Becoming fa parte del pacchetto di produzioni prodotte dall’ex coppia reale americana con la loro Higher Ground e distribuite a livello mondiale grazie a Netflix. Un connubio, cominciato due anni fa, che ha già garantito la vittoria di un Oscar, conquistato a febbraio da Made in USA – Una fabbrica americana. E anche la regista, Nadia Hallgren, è un astro nascente lanciato dalla scuderia obamiana, già filtro di Michelle in tv movie del 2016.

Becoming è una versione delux di Chiara Ferragni: Unposted. Come nel profilo della più potente delle influencer, ciò che è annunciato nel titolo viene a mancare nei fatti. La Michelle che vediamo è quella posted: la quintessenza del carisma incarnata da una donna capace di incanalare memoria e futuro, orgoglio e speranza, famiglia e indipendenza.

A guardare meglio tra le pieghe di un’operazione sì apologetica ma certo interessante, Becoming è un manuale di comunicazione politica sulla costruzione di un’icona. E, mentre si rincorrono le voci di una probabile campagna per la vicepresidenza accanto all’anziano Joe Biden, si staglia ancora di più per quel che è: autopromozione politica.

Racconto del tour nazionale compiuto da Michelle per presentare il memoir, il film spiega bene la campagna elettorale permanente della famiglia Obama, ritrovatasi a essere il clan democratico più in prima linea contro Trump. “Spero che la mia storia spinga gli altri a riconoscere la potenza delle vostre storie”, dice la santa laica dei liberal.

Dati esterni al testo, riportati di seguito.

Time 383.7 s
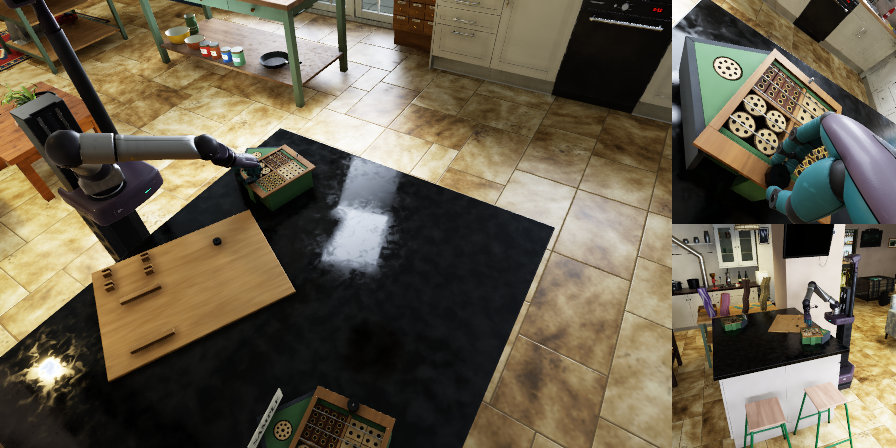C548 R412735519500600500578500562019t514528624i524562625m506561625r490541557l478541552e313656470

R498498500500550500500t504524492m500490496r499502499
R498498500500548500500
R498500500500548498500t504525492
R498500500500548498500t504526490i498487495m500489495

Forte del suo essere donna e afroamericana, dispensa la straordinaria intelligenza a dispensa alternando retorica da empowerment e lucide analisi politiche.

“Mezza America aveva paura di noi”, spiega rievocando la storica vittoria del marito. Ed è un modo per sottolineare quanto sia cosciente di dover rafforzare e motivare la propria metà anziché tentare di convincere chi non è disposto a riconoscerla come potenziale presidente.

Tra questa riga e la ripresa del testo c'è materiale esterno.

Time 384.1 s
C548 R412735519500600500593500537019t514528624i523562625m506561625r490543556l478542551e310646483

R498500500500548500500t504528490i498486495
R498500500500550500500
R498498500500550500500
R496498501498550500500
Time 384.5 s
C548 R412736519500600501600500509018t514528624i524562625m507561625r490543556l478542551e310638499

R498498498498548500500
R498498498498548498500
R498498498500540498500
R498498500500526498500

Poi, chiaro, il reparto star ci mette il suo (presenta il libro con Oprah Winfrey e Stephen Colbert) e la soundtrack è incredibile (curata da Kier Lehman, già music supervisor della serie black Insecure), ma il glamour resta laterale.

A contare sono le facce delle persone, anzi, le storie (parola che ricorre in continuazione). “Le storie degli altri mi aiutano a restare ancorata alla realtà”, ci confida: “ogni storia ha un suo valore”. Michelle tocca, abbraccia, ascolta, si commuove, esulta: quanto carisma, signori.